High sensitivity is the key

Oct 15, 2007 16:12 GMT  ·  By

Hitachi announced the successful testing of a new key technology that will be used to manufacture hard disk drives which will offer very high storage capacities, effectively pumping at least four times the currently high end storage systems. Researchers from Hitachi expect to have a commercially viable storage solution that implements this new technology by 2011 when general customers are going to see widely spread desktop drives with capacities in excess of 4TB while the smaller mobile hard disk drives are most likely to hit the 1TB mark too.

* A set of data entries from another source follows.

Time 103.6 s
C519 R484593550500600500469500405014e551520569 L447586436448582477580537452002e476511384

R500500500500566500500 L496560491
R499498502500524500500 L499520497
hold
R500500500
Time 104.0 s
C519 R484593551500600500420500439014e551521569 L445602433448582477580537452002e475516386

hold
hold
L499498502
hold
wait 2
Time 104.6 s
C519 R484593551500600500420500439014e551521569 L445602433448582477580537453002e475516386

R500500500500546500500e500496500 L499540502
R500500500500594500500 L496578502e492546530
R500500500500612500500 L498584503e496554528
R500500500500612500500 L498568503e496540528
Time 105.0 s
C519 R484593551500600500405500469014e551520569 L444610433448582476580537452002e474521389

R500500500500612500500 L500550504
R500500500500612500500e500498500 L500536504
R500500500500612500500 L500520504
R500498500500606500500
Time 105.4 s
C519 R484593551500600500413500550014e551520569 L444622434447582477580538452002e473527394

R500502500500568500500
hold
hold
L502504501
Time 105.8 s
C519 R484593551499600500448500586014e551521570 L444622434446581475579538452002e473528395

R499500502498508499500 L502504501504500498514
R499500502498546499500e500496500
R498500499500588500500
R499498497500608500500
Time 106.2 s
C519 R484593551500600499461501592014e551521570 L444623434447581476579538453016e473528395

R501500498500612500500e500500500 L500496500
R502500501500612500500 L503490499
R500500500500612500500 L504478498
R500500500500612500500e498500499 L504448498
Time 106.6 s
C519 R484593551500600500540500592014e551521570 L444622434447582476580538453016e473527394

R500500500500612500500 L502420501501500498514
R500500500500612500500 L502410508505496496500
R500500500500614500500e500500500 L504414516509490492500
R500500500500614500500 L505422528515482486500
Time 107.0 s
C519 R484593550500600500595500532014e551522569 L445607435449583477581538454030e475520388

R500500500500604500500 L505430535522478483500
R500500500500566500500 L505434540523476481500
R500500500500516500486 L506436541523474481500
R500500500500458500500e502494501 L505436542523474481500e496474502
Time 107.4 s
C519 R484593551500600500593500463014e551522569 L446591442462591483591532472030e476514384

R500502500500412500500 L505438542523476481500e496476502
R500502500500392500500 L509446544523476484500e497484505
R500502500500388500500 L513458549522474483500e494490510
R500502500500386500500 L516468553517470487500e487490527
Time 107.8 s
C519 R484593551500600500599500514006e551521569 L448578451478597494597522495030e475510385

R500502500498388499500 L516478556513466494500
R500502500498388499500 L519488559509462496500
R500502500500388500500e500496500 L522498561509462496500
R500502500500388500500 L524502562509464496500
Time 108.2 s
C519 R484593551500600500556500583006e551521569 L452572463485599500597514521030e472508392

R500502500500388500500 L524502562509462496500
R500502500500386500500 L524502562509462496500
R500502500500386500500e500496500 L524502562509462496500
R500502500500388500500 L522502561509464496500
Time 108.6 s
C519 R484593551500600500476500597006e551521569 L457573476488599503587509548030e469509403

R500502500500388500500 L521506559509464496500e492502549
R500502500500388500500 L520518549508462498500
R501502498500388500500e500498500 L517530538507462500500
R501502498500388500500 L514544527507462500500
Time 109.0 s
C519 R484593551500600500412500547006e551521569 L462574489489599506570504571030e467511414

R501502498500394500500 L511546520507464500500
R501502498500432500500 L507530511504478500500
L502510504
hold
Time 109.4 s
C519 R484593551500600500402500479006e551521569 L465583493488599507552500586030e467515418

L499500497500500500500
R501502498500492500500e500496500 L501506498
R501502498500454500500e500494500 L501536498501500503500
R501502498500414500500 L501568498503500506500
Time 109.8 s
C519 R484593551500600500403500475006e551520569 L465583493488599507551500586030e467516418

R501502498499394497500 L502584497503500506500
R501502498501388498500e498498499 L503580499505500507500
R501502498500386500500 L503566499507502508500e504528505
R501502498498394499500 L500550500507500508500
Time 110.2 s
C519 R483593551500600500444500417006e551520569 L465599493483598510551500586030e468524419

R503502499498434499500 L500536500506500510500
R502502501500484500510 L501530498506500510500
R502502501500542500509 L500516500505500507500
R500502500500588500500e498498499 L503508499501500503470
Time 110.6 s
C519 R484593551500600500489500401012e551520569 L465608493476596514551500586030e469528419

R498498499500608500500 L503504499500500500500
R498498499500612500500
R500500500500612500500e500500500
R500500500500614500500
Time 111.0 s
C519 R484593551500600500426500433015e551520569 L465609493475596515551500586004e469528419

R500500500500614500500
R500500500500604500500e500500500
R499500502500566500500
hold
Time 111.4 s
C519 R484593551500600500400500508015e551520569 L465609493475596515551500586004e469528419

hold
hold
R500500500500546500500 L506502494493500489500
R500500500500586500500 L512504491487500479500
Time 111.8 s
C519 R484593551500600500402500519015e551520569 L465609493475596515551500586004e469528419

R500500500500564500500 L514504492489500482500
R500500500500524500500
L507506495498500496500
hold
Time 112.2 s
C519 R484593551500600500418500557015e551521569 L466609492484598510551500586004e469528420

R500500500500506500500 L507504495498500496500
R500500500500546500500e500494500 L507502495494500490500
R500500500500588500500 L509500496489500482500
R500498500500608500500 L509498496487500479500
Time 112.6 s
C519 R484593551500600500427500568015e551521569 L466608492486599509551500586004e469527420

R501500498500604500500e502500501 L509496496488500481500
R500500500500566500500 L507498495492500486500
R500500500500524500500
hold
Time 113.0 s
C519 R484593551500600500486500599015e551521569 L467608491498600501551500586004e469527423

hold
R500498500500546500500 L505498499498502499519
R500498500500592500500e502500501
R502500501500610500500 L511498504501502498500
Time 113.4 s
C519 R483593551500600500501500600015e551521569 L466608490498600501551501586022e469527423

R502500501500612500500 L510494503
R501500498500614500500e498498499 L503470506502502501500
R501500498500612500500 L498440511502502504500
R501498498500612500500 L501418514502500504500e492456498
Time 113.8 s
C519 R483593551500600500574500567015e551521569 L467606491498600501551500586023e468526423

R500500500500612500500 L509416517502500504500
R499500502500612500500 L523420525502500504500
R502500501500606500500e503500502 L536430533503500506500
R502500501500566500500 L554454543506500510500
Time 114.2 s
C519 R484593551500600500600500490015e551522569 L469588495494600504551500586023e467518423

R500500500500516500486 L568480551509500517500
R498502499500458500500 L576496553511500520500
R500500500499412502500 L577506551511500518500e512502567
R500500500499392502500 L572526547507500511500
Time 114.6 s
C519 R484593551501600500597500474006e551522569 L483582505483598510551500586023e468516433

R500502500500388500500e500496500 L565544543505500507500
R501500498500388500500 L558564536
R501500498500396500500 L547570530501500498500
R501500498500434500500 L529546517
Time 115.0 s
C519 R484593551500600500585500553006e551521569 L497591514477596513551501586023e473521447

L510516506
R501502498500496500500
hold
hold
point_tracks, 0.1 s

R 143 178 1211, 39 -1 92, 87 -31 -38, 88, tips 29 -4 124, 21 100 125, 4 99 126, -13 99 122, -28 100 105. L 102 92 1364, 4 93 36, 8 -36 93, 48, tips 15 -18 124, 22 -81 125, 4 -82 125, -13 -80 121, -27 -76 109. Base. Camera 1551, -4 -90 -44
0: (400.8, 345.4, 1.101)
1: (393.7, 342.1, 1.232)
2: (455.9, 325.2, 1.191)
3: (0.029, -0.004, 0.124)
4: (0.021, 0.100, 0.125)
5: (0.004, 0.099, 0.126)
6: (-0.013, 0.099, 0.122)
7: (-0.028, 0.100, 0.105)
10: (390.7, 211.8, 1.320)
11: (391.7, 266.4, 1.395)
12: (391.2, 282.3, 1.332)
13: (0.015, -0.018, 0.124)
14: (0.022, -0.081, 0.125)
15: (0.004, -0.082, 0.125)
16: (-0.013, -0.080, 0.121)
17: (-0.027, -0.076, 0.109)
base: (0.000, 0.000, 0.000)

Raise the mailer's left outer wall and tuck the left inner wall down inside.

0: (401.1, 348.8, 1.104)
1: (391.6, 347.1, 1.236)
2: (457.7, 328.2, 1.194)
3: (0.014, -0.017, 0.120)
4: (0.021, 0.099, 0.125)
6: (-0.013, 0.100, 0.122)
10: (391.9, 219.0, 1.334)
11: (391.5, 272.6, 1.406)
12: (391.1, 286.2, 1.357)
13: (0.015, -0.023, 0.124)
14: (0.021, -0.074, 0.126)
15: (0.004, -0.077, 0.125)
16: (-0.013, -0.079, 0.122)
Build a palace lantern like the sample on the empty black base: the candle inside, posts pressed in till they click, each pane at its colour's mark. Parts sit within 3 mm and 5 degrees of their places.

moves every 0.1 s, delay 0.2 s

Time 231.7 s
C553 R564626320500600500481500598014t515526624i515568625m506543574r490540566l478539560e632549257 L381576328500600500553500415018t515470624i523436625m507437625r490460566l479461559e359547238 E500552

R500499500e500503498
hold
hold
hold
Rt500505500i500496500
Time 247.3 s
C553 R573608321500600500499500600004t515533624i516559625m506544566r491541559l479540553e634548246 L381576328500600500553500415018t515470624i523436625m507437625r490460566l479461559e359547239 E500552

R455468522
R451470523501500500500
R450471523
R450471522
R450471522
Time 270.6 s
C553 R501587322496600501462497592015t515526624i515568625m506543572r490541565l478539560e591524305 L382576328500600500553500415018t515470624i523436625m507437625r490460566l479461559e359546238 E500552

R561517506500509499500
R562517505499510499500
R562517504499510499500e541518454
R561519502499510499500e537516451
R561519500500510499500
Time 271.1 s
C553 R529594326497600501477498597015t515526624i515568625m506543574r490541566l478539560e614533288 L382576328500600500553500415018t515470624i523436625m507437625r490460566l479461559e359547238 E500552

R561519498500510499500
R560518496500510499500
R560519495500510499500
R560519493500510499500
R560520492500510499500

The key process that will allow the design and manufacture of such drives is the nanoscale miniaturization of the read and write heads along side with a greater data density. The application of this technology was presented at the Perpendicular Magnetic Recording Conference in Tokyo by scientists from the Japanese hard disk drive company Hitachi and according to the news site cnn it is simply the rediscovery of an already known and applied technology known as giant magnetoresistance, or GMR for short.

The current trend in the hard disk drive design and manufacturing industry of putting more and more data on the disk surface is sustained by the fact that scientists discovered both new means to make the surface areas more sensitive and thus more spacious and by the increase in the data transferring heads' sensitivity to very low variations in the surfaces' magnetic fields.

The application of the GMR based technologies led to the doubling in storage capacity that occurred during the early 2000s as it allowed the construction of a new breed of heads for hard disk drives that were much more sensitive. As the GMT based hard disk drives were slowly approaching the limit of their technology scientists started looking for a replacement technology and they used it until recently when the giant magnetoresistance technology came back with a vengeance as the next generation of hard disk drives are designed.

"We changed the direction of the current and adjusted the materials to get good properties," said John Best, chief technologist for Hitachi's data-storage unit, in a public statement concerning the new generation of hard disk drives that are using the smallest read and write heads in the world. These data transferring heads are built using a nanoscale technology as they are in the 30-nanometer to 50-nanometer range. As other hardware manufacturing companies are working too on similar technologies that are expected to greatly increase the storage capabilities of their hard disk drive lines, users may expect to see bigger and bigger capacity products hitting the market in the coming years.